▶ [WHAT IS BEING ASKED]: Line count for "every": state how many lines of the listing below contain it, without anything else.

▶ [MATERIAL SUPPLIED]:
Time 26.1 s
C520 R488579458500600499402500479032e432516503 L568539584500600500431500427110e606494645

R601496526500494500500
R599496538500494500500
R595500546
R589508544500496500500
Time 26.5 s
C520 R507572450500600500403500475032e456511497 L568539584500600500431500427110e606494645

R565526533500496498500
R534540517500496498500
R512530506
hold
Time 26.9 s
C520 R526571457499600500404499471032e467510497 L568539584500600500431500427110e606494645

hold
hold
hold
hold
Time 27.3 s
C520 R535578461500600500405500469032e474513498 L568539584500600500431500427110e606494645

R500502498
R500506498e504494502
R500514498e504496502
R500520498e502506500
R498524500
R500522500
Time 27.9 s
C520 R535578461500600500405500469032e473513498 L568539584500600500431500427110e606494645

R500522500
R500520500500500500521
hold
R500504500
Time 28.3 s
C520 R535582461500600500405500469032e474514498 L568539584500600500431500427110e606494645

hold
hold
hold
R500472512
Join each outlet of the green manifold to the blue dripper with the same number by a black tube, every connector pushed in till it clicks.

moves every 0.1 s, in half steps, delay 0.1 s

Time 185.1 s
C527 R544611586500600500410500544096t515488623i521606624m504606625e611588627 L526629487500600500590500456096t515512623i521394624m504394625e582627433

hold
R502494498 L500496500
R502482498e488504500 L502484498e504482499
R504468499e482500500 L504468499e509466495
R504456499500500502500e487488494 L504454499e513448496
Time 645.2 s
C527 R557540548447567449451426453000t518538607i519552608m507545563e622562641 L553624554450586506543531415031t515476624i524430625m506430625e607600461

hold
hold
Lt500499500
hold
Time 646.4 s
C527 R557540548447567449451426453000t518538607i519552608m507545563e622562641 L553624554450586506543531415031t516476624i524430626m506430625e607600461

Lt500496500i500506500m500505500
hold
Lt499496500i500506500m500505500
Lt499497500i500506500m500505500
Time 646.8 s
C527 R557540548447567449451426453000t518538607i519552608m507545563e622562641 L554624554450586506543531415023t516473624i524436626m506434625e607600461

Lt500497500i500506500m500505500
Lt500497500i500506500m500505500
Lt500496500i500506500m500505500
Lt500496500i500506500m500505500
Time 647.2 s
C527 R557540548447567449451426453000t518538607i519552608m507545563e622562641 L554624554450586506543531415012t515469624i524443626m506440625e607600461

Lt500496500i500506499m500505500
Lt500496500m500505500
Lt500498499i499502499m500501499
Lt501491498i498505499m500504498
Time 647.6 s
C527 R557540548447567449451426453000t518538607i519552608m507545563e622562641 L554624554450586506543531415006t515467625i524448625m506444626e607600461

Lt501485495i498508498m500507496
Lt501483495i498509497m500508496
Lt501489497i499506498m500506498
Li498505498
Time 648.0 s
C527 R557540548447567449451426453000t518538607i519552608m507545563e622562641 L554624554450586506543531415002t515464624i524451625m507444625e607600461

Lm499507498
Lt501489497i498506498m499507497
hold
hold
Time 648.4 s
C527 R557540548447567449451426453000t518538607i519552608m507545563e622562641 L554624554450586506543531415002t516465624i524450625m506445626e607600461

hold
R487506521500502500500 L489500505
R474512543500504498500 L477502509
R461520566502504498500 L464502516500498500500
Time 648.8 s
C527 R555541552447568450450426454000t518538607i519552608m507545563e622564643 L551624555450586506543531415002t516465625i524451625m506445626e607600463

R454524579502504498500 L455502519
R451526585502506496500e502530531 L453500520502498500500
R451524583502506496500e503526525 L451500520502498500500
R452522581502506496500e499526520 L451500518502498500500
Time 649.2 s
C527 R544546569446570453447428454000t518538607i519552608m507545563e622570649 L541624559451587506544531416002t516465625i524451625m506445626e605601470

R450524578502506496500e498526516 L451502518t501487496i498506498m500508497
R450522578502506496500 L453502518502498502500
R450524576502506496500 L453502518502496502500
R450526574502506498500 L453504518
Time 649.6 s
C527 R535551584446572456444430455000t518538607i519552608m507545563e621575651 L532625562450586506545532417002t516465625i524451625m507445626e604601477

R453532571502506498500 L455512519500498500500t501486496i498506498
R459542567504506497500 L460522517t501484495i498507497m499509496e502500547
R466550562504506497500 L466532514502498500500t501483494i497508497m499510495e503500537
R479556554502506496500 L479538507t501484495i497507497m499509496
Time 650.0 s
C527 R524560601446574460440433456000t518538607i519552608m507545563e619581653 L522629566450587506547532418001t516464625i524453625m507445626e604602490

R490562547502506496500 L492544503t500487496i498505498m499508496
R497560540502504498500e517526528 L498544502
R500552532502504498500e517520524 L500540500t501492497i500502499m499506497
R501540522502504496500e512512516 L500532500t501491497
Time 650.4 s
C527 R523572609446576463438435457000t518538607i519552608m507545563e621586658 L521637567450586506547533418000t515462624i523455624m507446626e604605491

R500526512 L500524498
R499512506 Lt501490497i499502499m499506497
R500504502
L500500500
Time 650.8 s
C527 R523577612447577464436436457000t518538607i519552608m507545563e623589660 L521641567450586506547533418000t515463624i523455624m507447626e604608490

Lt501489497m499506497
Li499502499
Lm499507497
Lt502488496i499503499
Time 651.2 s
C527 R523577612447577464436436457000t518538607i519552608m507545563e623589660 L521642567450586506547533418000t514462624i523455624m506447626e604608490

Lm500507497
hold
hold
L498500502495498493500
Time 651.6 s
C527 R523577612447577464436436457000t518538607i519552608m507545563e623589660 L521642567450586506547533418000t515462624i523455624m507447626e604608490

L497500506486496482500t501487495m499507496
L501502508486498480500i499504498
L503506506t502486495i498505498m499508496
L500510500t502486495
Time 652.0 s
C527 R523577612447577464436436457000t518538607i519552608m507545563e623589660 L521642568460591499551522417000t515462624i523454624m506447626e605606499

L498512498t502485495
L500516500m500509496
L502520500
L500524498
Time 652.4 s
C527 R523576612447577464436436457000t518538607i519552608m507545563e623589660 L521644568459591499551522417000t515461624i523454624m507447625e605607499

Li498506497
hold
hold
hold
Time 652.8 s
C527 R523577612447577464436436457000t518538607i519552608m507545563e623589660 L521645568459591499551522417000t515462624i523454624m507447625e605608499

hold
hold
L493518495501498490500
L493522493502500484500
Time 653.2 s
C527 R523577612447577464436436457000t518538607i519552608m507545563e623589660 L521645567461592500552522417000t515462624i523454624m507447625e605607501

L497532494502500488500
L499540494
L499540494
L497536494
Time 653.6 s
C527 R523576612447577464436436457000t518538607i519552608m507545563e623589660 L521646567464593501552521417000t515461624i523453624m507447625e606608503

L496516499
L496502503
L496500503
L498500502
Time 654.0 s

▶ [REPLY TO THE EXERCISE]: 2